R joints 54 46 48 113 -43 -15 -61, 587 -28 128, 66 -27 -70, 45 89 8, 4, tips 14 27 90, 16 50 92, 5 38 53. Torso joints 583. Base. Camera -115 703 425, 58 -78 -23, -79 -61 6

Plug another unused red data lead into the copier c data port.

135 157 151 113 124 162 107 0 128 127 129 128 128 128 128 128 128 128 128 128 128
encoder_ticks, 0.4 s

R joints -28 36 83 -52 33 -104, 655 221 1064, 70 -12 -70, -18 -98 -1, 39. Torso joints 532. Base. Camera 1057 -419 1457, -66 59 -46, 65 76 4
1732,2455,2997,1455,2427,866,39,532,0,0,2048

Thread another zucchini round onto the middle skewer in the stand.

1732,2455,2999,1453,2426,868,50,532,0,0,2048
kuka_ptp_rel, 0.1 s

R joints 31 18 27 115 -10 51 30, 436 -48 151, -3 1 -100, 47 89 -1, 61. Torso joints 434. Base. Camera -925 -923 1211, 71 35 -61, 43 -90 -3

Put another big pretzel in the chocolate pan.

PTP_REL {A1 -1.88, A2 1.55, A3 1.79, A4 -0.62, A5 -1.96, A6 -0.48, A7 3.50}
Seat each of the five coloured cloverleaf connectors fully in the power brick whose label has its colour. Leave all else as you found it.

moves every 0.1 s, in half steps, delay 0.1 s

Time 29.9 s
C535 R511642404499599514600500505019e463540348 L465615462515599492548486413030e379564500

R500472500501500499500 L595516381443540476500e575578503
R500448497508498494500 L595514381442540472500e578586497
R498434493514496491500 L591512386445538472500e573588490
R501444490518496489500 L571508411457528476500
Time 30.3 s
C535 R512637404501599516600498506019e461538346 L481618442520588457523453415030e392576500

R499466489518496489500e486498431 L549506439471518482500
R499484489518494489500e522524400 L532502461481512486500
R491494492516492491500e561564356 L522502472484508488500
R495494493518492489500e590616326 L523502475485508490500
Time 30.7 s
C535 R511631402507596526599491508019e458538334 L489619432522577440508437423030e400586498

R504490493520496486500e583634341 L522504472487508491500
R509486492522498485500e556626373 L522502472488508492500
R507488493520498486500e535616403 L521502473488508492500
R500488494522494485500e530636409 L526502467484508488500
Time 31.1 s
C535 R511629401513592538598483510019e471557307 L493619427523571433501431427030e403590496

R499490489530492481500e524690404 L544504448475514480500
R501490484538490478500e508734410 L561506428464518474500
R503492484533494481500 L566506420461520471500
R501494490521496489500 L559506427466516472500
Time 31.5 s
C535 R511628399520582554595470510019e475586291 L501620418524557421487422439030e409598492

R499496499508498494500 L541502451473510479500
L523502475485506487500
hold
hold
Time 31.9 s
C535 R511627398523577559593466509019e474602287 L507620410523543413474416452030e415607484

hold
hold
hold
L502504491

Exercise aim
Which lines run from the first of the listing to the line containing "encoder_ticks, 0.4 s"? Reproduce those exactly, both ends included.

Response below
R joints 54 46 48 113 -43 -15 -61, 587 -28 128, 66 -27 -70, 45 89 8, 4, tips 14 27 90, 16 50 92, 5 38 53. Torso joints 583. Base. Camera -115 703 425, 58 -78 -23, -79 -61 6

Plug another unused red data lead into the copier c data port.

135 157 151 113 124 162 107 0 128 127 129 128 128 128 128 128 128 128 128 128 128
encoder_ticks, 0.4 s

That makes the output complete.